Research and development centres are the flavour of the season at focus group meetings. Marico's Parachute Hot Oil was borne out of a discussion on giving away a heater with its coconut hair oil as consumers faced the problem of the oil congealing during winters.

"While looking at ways to reduce the costs of a heater, we came up with the idea of hot oil instead," says Sameer Satpathy, head of marketing at Marico's Consumer Product's Business. The innovation bandwagon is also driving acquisitions. Companies are getting into new segments by acquiring brands. "We know if we do not have a certain capability, we can acquire it or even pay and get the best in the field to do the research for us," says Dabur's Jaipuriar. Late last year Reckitt Benckiser, the world's largest maker of household cleaning material, bought out Paras Pharmaceuticals, best known for its pain reliever Moov, for Rs 3,260 crore. "Our existing strong platform in India combined with our parent company's investment and innovation strength can build on the success which Paras already enjoys," says Chander Mohan Sethi, Chairman of Reckitt Benckiser India. Similarly, the Rs 6,000 crore Cargill India acquired the edible oil brand Sweekar from Marico. "We think Sweekar offers just the right platform to allow us to innovate.

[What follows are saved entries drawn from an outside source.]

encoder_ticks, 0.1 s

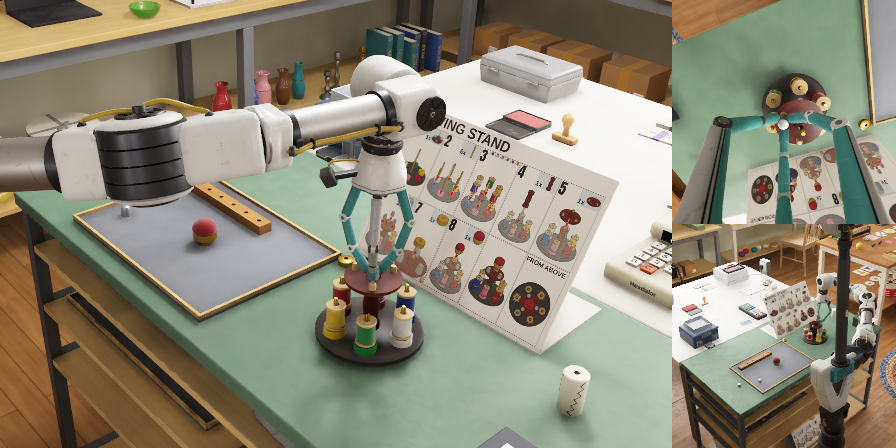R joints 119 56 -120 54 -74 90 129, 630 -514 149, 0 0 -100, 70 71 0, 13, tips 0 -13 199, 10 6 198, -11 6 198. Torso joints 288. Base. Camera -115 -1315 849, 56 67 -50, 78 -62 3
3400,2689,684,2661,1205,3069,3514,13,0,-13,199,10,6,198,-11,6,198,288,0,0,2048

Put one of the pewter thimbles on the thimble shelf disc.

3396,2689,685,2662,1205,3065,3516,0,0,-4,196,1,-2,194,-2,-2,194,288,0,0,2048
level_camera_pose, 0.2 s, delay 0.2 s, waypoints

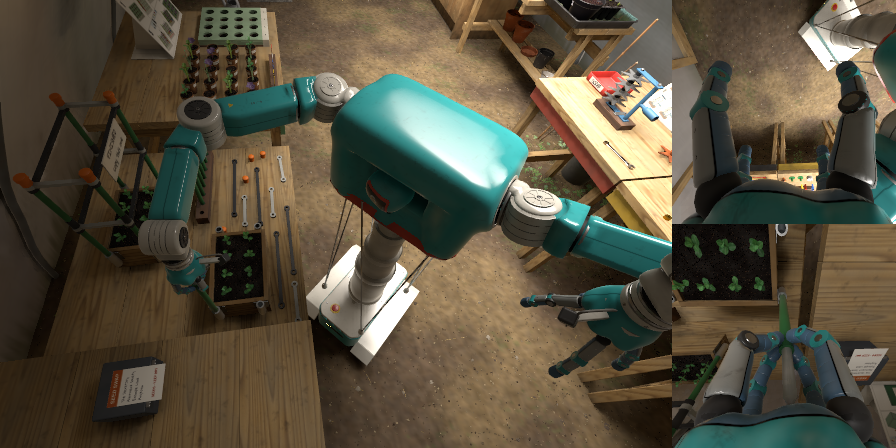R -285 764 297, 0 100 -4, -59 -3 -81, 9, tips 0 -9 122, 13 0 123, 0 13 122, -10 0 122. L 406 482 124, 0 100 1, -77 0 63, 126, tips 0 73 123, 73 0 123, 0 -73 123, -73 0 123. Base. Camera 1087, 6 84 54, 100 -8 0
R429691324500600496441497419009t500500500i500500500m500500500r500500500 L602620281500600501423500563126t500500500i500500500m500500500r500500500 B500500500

It is a premium brand and its consumers would be willing to pay more for a specific health benefit," says Siraj A. Chaudhry, Chairman, Managing Director, Cargill India. Yet innovation does not always work. Many initiatives are taken, only a few succeed. Marico's debut attempt at a salty snack, Saffola Zest, for instance, had to be withdrawn within a year of its launch in 2009. GSKCH's flavoured, packaged milk drink Chill Dood, also in 2009, flopped as well.

Quick Entry, Exit
"Companies need to show speed in introducing new products and variants. But they should also respond fast and drop product lines and variants that do not perform," says Y.L.R. Moorthi, professor of marketing at the Indian Institute of Management, Bangalore. "Often organisations are quick with the first but slow with the second. That is how they get saddled with non-performers." Moorthi also feels the real challenge is to keep upgrading existing products, keeping them contemporary and relevant. "It is because the companies concerned could do this with age-old soap brands like Lux, Lifebuoy and Pears that they remained market leaders for decades," he adds.

Nadia Chauhan-Kurup, Joint Managing Director, Parle Agro
Nadia Chauhan-Kurup, Joint Managing Director, Parle Agro
"The contribution of innovation to a company's top line ranges between 0.1 to 10 per cent in the first launch year, and is in the range of 0.1 to 20 per cent in its second year," says Banoja Acharya, Vice President, BASES India at the market research firm, The Nielsen Company. (Nielsen's BASES services help clients achieve growth through new product innovations.) And that only holds if the product is a success.

"Who cares about how much money a company has spent on technology or research? Eventually the consumer must like what is being offered. It has to fill a need - at the price he can afford," concludes Ajeet Singh Karan, Partner, Baring Private Equity.